My pandas-side solution is to just pre calculate the percentile of each loc using pandas’ groupby-agg. Instead of pointing linear_cmap to the loc field, you pre-calculated each loc’s relative value based on the min/max of the day it belongs to, then pass that to the linear cmap instead:
from bokeh.models import ColumnDataSource
from bokeh.plotting import figure, show
from bokeh.sampledata.commits import data
from bokeh.transform import jitter
import numpy as np
from bokeh.transform import linear_cmap
from bokeh.palettes import Greens
DAYS = ['Sun', 'Sat', 'Fri', 'Thu', 'Wed', 'Tue', 'Mon']
data['loc'] = np.random.randint(20, 301, size=len(data))

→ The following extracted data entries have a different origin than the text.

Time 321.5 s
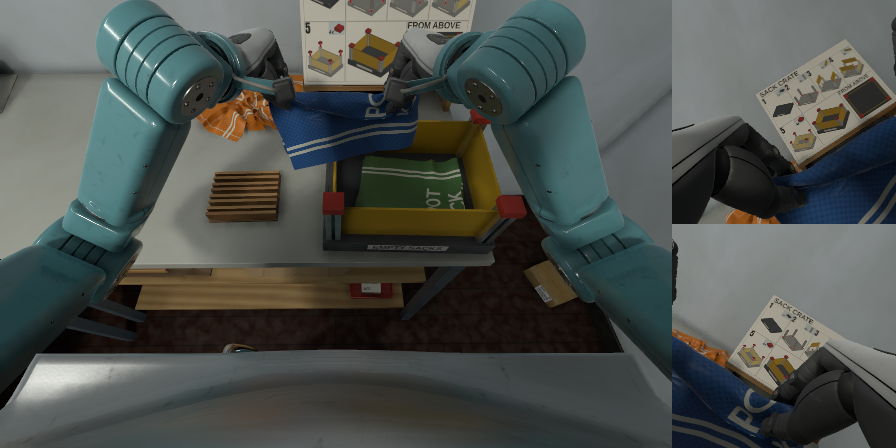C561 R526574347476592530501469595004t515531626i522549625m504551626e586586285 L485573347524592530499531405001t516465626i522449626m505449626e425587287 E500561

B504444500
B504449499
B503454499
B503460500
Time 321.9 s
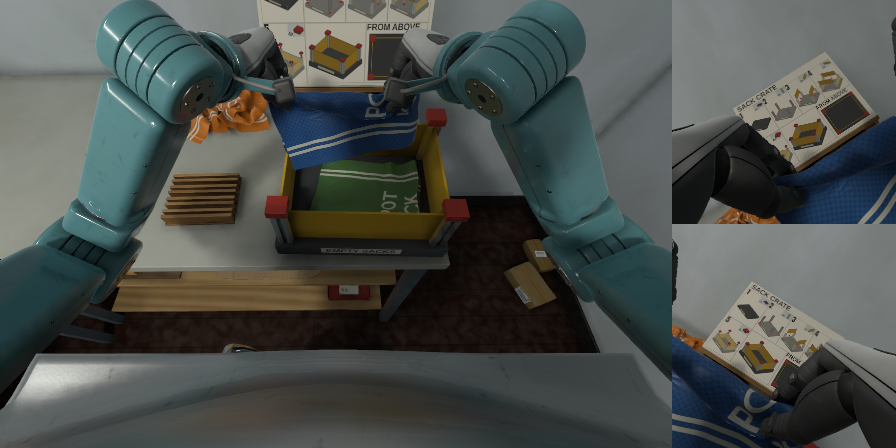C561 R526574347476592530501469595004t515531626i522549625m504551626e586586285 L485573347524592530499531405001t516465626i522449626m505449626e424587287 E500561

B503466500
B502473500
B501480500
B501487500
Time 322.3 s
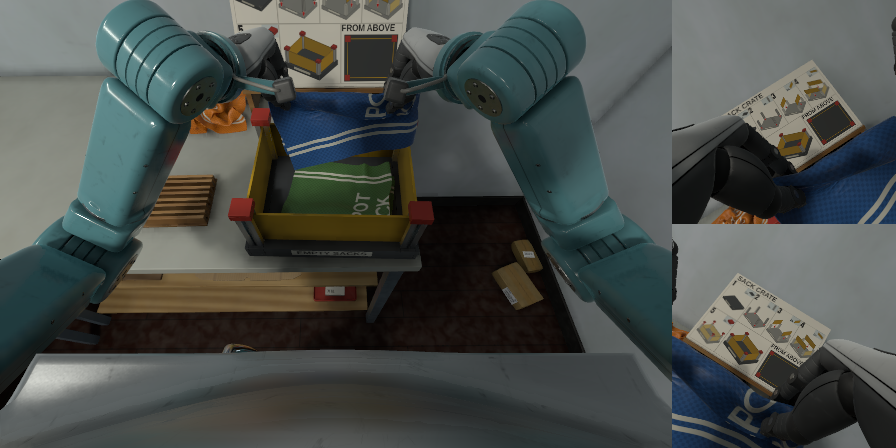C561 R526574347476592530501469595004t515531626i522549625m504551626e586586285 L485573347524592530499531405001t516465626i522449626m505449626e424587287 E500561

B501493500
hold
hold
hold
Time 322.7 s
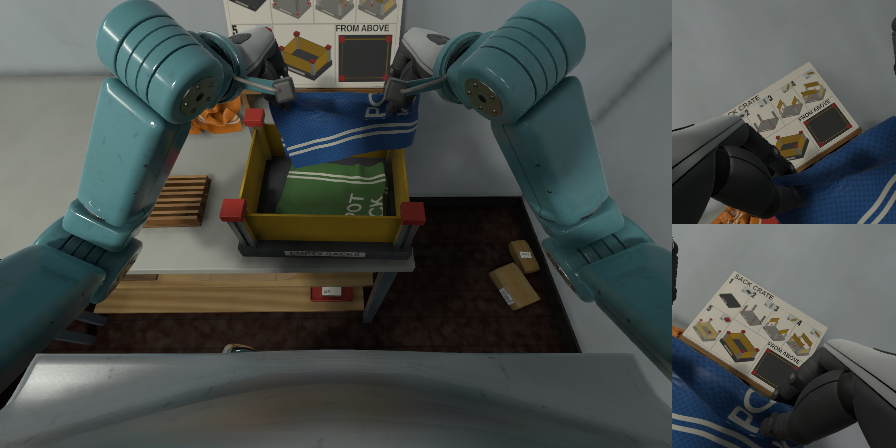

#scale loc based on it's percentile per day
gb = data.groupby('day').agg({'loc':['min','max']}) #get min and max for each day
#pandas reindexing stuff
gb.columns = ['min','max']
gb = gb.reset_index()
#merge back to data
data = data.merge(gb,how='inner',on='day')
#calculate percentile
data['p'] = (data['loc']-data['min'])/(data['max']-data['min'])
source = ColumnDataSource(data)
p = figure(width=800, height=300, y_range=DAYS, x_axis_type='datetime',
title="Commits by Time of Day (US/Central) 2012-2016")
#creates a transform that will transform field_name p into a hex color using the Greens palette
cmap = linear_cmap(field_name='p',low=0,high=1,palette=Greens[9])
p.scatter(x='time', y=jitter('day', width=0.6, range=p.y_range)
, fill_color=cmap #assign the transform to the fill_color
,source=source, alpha=0.3)
p.xaxis.formatter.days = ['%Hh']
p.x_range.range_padding = 0
p.ygrid.grid_line_color = None
show(p)
There are definitely means of doing this on the JS-side using a CustomJSTransform but would be considerably more involved.
CategoricalColorMappercould also be an option here, but you’d need to convert the numerical data into some (string) factor for each point, e.g. “low” for points under the threshold, etc. There is an open issue to allow integers factors in addition to string values, but for now only string values are supported. There are come examples to refer to here.
Another possibility might be CustomJSExpr but I’ve never personally tried using it with non-numeric values (e.g. colors) so I don’t know if there are any pitfalls.
That would probably be an option. To be completely honest, I don’t clearly recall the distinction between expressions and transforms. AFAICT transforms always act on a CDS column and expression can just generate data on the fly however it wants (which could include referring to a CDS column, if desired).